Let us now visualize the grid

ggplot() +
  geom_sf(data = grid_squared, fill = NA, color = "blue", size = 0.5) +  # Plot grid
  geom_sf(data = world_ea, fill = "antiquewhite", color = "gray60") +  # Plot world map
  geom_sf(data = locations_ea$geometry, color = "red", size = 1) +  # Plot ant points
  theme_minimal() +
  labs(
    title = "Old World Map with an Equal-Area Grid (EPSG:3035)",
    x = "Easting (m)",
    y = "Northing (m)"
  )

or the hexagonal grid

ggplot() +
  geom_sf(data = grid_hex, fill = NA, color = "blue", size = 0.5) +  # Plot grid
  geom_sf(data = world_ea, fill = "antiquewhite", color = "gray60") +  # Plot world map
  geom_sf(data = locations_ea$geometry, color = "red", size = 1) +  # Plot ant points
  theme_minimal() +
  labs(
    title = "Old World Map with an Equal-Area Grid (EPSG:3035)",
    x = "Easting (m)",
    y = "Northing (m)"
  )

Tip

If you are working with a highly resoluted grid, generate it one time, and hard save the grid object to be loaded in below the pipeline.

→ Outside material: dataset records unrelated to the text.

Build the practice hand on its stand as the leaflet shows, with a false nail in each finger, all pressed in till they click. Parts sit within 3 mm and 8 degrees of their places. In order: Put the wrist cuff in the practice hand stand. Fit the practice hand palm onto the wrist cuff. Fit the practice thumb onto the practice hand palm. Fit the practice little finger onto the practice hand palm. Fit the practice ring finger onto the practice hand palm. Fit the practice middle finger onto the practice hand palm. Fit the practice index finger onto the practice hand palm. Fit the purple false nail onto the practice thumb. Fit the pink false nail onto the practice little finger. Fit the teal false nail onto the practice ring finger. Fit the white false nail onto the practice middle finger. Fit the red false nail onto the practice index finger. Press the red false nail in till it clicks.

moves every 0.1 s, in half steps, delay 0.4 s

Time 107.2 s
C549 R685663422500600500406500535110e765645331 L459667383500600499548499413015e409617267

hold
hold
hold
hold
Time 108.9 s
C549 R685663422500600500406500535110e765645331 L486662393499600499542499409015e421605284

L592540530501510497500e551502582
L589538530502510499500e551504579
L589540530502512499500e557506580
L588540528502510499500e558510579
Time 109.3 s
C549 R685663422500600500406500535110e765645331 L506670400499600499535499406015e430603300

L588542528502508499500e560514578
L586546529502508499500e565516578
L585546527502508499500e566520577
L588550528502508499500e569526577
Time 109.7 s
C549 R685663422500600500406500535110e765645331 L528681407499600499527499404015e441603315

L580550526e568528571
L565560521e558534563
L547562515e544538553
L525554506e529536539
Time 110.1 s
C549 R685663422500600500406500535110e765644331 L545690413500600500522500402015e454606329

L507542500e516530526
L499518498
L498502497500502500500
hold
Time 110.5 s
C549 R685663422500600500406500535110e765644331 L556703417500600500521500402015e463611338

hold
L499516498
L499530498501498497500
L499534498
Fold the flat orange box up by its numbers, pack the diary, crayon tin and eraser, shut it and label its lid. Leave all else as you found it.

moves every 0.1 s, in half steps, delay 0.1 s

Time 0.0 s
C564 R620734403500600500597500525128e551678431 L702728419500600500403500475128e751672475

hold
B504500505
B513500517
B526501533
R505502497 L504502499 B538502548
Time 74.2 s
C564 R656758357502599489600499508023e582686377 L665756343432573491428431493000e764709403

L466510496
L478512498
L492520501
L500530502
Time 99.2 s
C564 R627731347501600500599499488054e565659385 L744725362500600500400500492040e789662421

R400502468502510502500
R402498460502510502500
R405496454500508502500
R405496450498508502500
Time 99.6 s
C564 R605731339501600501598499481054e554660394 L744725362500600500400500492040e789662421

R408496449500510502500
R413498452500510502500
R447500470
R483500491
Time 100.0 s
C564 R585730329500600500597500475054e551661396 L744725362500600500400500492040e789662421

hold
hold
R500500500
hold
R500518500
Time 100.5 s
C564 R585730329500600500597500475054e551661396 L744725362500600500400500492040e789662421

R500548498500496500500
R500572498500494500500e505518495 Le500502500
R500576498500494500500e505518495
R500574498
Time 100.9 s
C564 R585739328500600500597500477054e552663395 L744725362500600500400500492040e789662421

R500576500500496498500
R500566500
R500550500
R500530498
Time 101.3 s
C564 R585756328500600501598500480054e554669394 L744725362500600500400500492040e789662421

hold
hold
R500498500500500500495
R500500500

You will avoid re-running the computation to generate the grid each time if done so. You can save a grid as an RDS object with saveRDS('object_name', 'path')

6 Calculate species richness per grid cell by overlapping polygons

Let us now extract the subset of the grid that matches the occurence points.

grid_intersections <- st_intersects(grid_hex, locations_ea)

# Create a logical vector: TRUE if the grid cell has one or more occurrence points.
has_points <- sapply(grid_intersections, function(x) length(x) > 0)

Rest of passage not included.